Ausrichter Turin hat Probleme vor den Olympischen Winterspielen im kommenden Jahr

Die Stadien sind halb leer. Es ist kein Benzin für Busse vorhanden und in den Bädern des olympischen Dorfes gucken die Athleten entgeistert, weil die Armaturen fehlen? Ein Horrorszenario, aber auch ein Szenario, vor dem sie sich in Turin und in den Orten mit den anderen Olympia-Stätten hinsichtlich der Winterspiele 2006 fürchten. Denn das Geld ist knapp. Silvio Berlusconis Mitte-Rechts-Regierung hat bereits bewilligte 16 Millionen Euro für Turin wieder gestrichen. Schließlich hatte die Regierung ja zuvor großzügig 130 Millionen Euro bewilligt.

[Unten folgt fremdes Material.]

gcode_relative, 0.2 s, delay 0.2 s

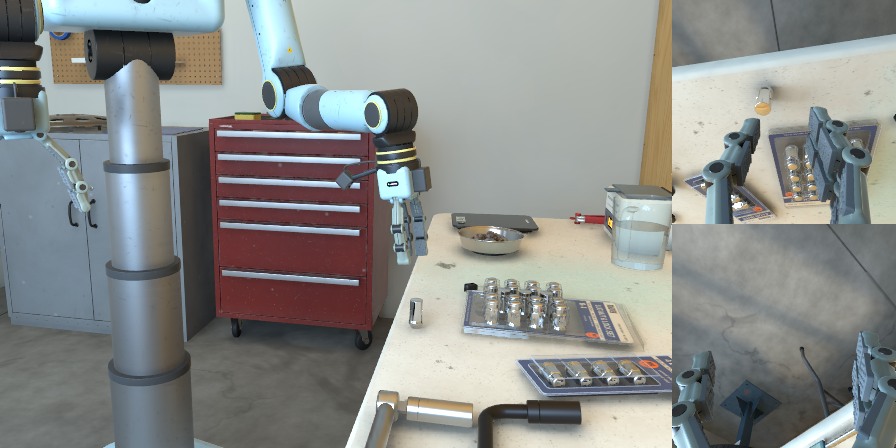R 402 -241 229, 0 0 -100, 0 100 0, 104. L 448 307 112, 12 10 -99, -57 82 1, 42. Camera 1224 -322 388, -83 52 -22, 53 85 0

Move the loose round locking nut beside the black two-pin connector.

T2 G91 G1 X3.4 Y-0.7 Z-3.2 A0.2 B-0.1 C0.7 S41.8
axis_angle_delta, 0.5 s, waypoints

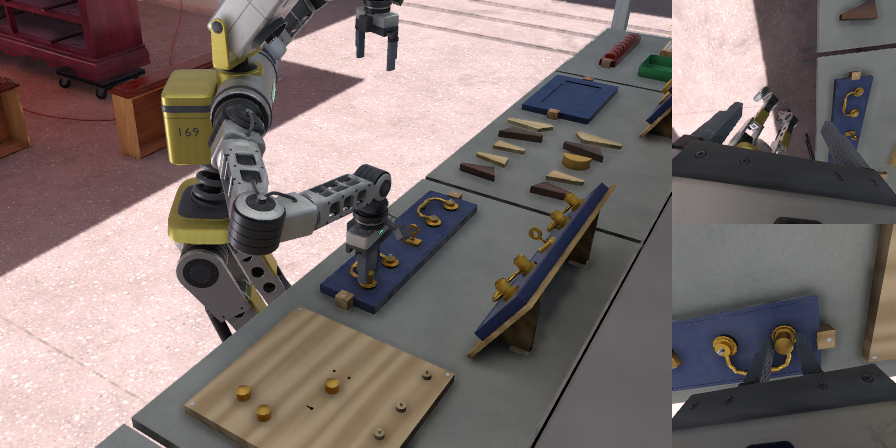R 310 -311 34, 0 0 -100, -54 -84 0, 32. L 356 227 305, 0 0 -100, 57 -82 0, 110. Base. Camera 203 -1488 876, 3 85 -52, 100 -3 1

Es war ein kleiner Strich mit großer Wirkung. Beim Organisationskomitee in Turin war die Empörung groß. Denn das Geld war längst verplant. „Es ist zum Verrücktwerden“, sagte Mercedes Bresso, Präsidentin der Region Piemont und bezichtigte die Zentralregierung des Vertragsbruches. Mit den 16 Millionen Euro ist es aber nicht getan. Das Organisationskomitee benötigt nach vorsichtigen Schätzungen weitere 100 Millionen Euro, um andere Löcher zu stopfen.

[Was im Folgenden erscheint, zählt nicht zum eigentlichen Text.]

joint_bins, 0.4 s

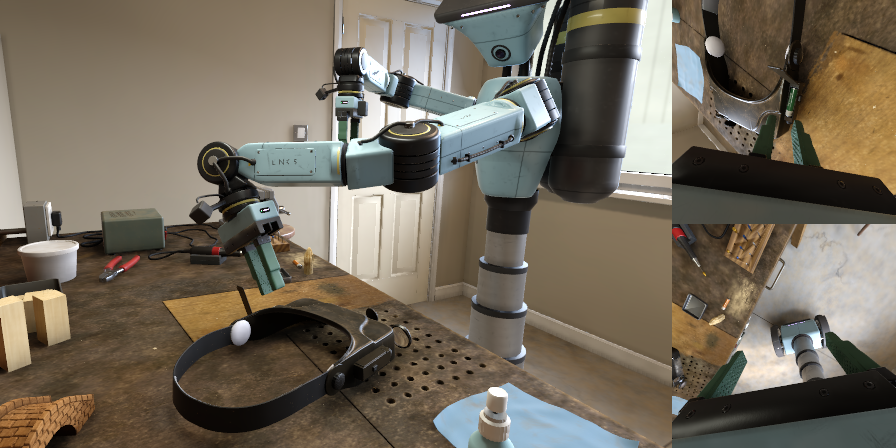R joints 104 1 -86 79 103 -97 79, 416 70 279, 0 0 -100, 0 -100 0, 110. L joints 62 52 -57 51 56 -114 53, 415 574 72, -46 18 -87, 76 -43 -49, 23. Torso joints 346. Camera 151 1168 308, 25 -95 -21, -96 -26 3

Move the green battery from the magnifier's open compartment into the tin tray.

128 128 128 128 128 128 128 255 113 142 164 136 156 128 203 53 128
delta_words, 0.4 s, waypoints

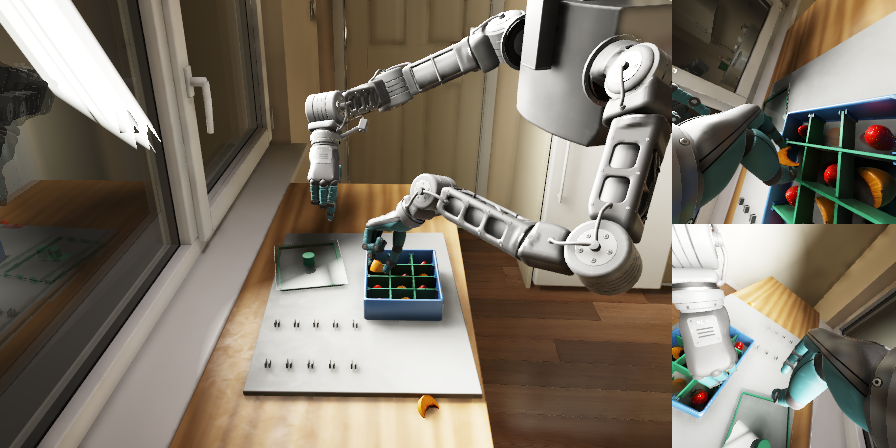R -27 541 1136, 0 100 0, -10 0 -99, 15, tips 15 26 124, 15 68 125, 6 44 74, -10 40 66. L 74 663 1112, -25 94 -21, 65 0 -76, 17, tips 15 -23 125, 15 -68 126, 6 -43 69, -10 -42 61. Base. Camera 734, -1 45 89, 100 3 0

Schon im November 2004 tat sich eine Finanzierungslücke von rund 223 Millionen Euro auf. Das Internationale Olympische Komitee (IOC) schlug Alarm. Ministerpräsident Berlusconi stellte die Mittel auf öffentlichem Druck hin in Aussicht, diktierte aber eine klare Bedingung: Sportstaatssekretär und IOC-Mitglied Mario Pescante sollte eine Art „Regierungskommissar“ für Turin 2006 werden, was dann widerwillig vom örtlichen Organisationskomitee akzeptiert wurde. Der bisherige Präsident des Organisationskomitees, Valentino Castellani, musste Pescante weichen. In einer offiziellen Vereinbarung verpflichteten sich dann die italienische Zentralregierung, die Region Piemont, die Provinzverwaltung und die Stadt Turin sowie das italienische Nationale Olympische Komitee, gemeinsam das fehlende Geld aufzubringen.

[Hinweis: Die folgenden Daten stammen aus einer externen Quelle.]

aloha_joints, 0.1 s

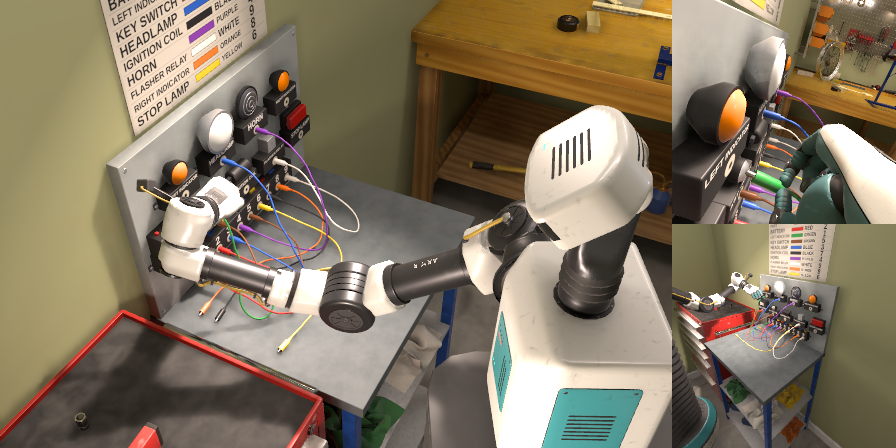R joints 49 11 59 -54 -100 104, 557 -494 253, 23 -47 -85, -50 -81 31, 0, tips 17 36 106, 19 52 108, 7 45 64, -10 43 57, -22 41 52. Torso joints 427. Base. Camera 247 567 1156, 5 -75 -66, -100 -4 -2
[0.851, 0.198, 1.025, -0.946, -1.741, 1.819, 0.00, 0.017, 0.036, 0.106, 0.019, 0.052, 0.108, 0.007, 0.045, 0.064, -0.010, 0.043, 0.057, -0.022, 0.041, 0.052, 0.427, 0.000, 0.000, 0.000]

Auch das Interesse der Sponsoren an den Spielen blieb hinter den Erwartungen zurück. Finanzierungsprobleme tun sich nun auch auf, was die Sicherheit der Athleten und der Zuschauer betrifft. Für diesen Ausgabenposten hatte die Regierung 20 Millionen Euro bewilligt. Überwiesen wurde bislang nur die Hälfte. Entsprechend erbost gab sich Regionspräsidentin Bresso: „Wir alle wissen, dass es die Gefahr von Terroranschlägen gibt, die nicht zu unterschätzen ist.“

Der Kartenverkauf verlief bislang eher mäßig. Insgesamt wurden rund 500 000 Karten verkauft. 300 000 sind noch zu haben. Um die abzusetzen, wäre eben eine zusätzliche Werbekampagne nötig. Aber dafür fehlt eben durch die Kürzungen der Regierung das Geld. Dabei war die Euphorie in Italien doch so groß, als Turin den Zuschlag für die Spiele bekam.

Der inzwischen verstorbene Fiat-Präsident Gianni Agnelli nutzte 1999 seinen Einfluss, um die Winterspiele nach Turin zu holen. Sie sollten das Signal für den Aufbruch einer Stadt sein, die wegen der Probleme des Automobilherstellers Fiat eine Strukturkrise durchmacht. Längst ist jedoch der Optimismus verpufft. Was bleibt, ist die Hoffnung, dass sich die Italiener über die parteipolitischen Grenzen hinaus zusammenraufen und die fehlenden Mittel auftreiben. Bis zum Beginn der Spiele bleiben dafür noch gut 100 Tage Zeit.